Unfortunately, the worldwide spread of the coronavirus is being used by fraudsters to scare people into clicking on fake links, open malicious email attachments or give out confidential information. Be careful both at work and at home with any information you receive related to the coronavirus including emails, attachments, any social media, texts on your phone – anything.

Look out for titles or subject lines like:

  • Check updated coronavirus map in your city
  • Coronavirus infection warning from local school district
  • Keeping your children safe from coronavirus

Watch for emails or social media messaging about coronavirus that appear to be from the CDC or World Health Organization. They may only appear to be from these organizations.

You might even get a scam phone call to raise funds for ‘victims’. The scammers’ ultimate goal is to obtain your personal information for financial gain or to trick you into donating.

How can you avoid these scams?

Whether it is Coronavirus-related or another scam, here are some tips to help protect yourself:

  1. Don’t click on links or open email attachments from sources you don’t know.
  2. Never donate to any ‘charity’ unless you have researched it to be sure it is legitimate. The FTC provides a great article on avoiding charity scams. Be leery of anyone who wants you to donate by cash, gift card or wiring money, as that often indicates a scam.

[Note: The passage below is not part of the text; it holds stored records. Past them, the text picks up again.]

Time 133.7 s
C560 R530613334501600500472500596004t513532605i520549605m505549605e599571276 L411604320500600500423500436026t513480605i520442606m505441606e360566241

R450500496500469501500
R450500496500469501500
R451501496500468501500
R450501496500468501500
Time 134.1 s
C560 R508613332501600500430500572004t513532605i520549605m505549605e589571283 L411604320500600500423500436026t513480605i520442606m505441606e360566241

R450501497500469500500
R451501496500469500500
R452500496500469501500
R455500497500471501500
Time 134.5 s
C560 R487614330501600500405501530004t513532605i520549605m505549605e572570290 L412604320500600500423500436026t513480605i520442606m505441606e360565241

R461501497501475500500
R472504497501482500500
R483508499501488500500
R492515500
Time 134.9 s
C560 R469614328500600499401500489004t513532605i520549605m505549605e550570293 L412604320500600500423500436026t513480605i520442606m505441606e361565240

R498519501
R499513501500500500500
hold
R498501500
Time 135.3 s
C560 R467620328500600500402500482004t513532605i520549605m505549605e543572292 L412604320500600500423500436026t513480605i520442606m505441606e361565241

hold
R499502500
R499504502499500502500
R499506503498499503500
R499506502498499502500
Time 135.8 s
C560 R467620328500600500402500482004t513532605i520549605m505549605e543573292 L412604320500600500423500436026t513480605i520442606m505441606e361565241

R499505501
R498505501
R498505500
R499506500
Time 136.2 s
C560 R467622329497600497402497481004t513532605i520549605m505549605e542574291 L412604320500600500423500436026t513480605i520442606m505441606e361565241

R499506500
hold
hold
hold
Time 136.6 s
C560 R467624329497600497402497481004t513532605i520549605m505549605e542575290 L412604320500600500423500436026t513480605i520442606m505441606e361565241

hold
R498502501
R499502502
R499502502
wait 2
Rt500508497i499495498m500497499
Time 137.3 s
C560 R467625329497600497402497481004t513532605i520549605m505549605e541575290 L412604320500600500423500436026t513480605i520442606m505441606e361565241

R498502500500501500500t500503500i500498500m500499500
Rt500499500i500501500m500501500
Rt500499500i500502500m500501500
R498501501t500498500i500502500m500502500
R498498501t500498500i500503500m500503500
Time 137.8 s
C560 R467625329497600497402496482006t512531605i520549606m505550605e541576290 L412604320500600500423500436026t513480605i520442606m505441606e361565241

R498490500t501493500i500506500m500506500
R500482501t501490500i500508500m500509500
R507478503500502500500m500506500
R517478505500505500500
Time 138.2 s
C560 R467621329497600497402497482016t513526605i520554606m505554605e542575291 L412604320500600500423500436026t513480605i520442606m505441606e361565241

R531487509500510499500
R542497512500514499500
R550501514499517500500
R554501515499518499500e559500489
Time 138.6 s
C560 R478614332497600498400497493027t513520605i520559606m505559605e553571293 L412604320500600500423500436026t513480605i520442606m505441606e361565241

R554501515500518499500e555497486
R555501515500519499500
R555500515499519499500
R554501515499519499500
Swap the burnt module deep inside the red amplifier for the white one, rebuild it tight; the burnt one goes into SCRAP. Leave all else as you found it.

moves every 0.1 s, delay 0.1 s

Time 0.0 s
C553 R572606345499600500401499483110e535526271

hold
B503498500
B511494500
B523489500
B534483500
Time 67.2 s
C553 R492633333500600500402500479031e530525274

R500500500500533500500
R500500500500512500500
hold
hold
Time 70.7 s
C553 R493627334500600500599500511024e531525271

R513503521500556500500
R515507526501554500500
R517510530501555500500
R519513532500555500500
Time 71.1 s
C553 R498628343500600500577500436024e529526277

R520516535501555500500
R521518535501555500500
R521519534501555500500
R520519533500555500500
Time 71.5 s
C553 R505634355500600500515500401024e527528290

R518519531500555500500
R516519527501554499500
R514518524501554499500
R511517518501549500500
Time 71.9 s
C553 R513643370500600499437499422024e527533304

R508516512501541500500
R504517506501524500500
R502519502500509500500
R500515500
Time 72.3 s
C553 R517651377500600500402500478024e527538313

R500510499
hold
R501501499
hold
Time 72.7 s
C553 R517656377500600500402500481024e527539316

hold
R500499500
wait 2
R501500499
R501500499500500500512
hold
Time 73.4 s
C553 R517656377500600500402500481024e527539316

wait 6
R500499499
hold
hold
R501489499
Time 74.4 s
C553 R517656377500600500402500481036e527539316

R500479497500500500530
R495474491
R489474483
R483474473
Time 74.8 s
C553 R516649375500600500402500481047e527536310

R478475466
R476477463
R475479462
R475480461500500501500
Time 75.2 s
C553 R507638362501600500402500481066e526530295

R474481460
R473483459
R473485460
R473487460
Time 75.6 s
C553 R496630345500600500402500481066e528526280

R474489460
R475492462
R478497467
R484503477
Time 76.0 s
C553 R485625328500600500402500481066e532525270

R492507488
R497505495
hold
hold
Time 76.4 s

It is better to donate by credit card or check, and never provide confidential information, such as your bank account number.
  3. The FTC has provided an article specifically about coronavirus scams.
  4. If you receive an email or text with a link from an organization that sounds legitimate, such as the CDC, do not donate through that link. Instead, contact them on their website or by calling a phone number you know is official.

In the coming weeks and months, there will be countless scams related to coronavirus attempting to trick you and your loved ones to respond out of concern or fear. Just remember to think before you click or give.